Militant violence continues regularly throughout Mogadishu and other cities, including some of the most heavily fortified areas. A car bomb exploded at the gate of Mogadishu’s international airport February 13, killing six people. On February 21, militants attacked the presidential palace with a car bomb and gunfire, leaving at least eight people, including two government officials, dead before they were driven off. Artillery shells fired from outside the capital during the day, and sustained night-time attacks with mortars and gunfire, are regular features of life.
Merely reporting these problems has become dangerous. The government repeatedly has attacked the independent Shabelle Media Network, winner of the 2010 Reporters Without Borders Press Freedom Prize. It has withheld a broadcast license to Radio Shabelle, which operated for a decade before the current regime came into being. In October, the Interior Ministry ordered the company to vacate its premises (which not only house its studios, but also serve as a safe haven for journalists, several of whom have had their homes destroyed by al-Shabaab terrorists). One week later, government forces stormed the building, beating and arresting some three dozen journalists and other employees, and confiscating and destroying broadcast equipment. The most recent World Press Freedom Index, released by Reporters Without Borders, ranks Somalia ranks 176th out of 180 countries in the freedom of information.

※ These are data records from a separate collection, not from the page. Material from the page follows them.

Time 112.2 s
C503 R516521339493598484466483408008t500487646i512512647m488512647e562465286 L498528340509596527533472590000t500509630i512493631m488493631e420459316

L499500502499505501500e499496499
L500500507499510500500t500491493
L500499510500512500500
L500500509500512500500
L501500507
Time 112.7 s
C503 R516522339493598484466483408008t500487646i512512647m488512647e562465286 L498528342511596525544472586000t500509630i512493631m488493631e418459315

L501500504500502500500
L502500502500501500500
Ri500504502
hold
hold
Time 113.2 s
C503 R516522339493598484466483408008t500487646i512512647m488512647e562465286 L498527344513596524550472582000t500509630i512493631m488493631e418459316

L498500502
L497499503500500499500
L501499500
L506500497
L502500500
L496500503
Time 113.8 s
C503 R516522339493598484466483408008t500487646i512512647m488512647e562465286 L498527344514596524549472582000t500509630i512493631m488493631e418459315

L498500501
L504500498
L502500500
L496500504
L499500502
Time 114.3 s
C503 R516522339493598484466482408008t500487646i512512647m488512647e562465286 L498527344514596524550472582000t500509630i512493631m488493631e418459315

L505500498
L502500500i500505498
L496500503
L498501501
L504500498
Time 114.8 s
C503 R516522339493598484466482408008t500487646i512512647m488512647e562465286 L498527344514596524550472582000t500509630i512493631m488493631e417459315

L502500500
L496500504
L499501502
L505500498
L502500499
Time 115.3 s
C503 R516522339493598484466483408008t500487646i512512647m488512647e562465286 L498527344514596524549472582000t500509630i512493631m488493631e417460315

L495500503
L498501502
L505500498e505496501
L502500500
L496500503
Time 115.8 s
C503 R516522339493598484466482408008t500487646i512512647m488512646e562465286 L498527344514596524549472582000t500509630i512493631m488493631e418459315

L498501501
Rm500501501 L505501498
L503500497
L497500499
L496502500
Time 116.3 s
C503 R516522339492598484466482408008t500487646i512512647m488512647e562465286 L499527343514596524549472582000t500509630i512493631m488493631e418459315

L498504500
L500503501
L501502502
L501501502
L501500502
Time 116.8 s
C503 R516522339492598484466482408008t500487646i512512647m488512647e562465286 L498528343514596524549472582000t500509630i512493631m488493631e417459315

In the two decades between the collapse of the Siad Barre dictatorship in early 1991 and the inauguration of the current regime in late 2012, Somalia has seen no fewer than fifteen attempts by outsiders to install a central government. While the United States never formally severed relations with Somalia, neither did it officially recognize any entity as the country’s de jure government. The ambiguity of that policy gave considerable freedom for America to advance its security objectives and those of its allies without the constraint of a regime that was at best a notional sovereign.
More than one year after the surprise decision to recognize the government, the US has opened no US diplomatic representation in Somalia, nor nominated even a non-resident chief of mission. In March last year, as Johnnie Carson ended his tenure as assistant secretary of state for African affairs, he singled out the “remarkable progress” in Somalia and South Sudan as the principal achievement of his four years in office. (South Sudan subsequently has seen the outbreak of a civil war that has left more tens of thousands dead since mid-December.) One cannot help but conclude that the recognition of the Somali government was largely political theater detached from reality. On the ground, the regime’s lack of popular legitimacy has undermined the progress made by the African Union Mission in Somalia (AMISOM) and others towards defeating the challenge of al-Shabaab once and for all.
It is high time that the US and other countries stop trying to pick winners and losers in Somalia’s internecine conflicts—not that they ever had much success in that endeavor—and let proven effectiveness and legitimacy that flows from really governing (as opposed to merely mimicking the external trappings of a state) determine who deserves to be recognized.
J. Peter Pham is director of the Atlantic Council’s Africa Center.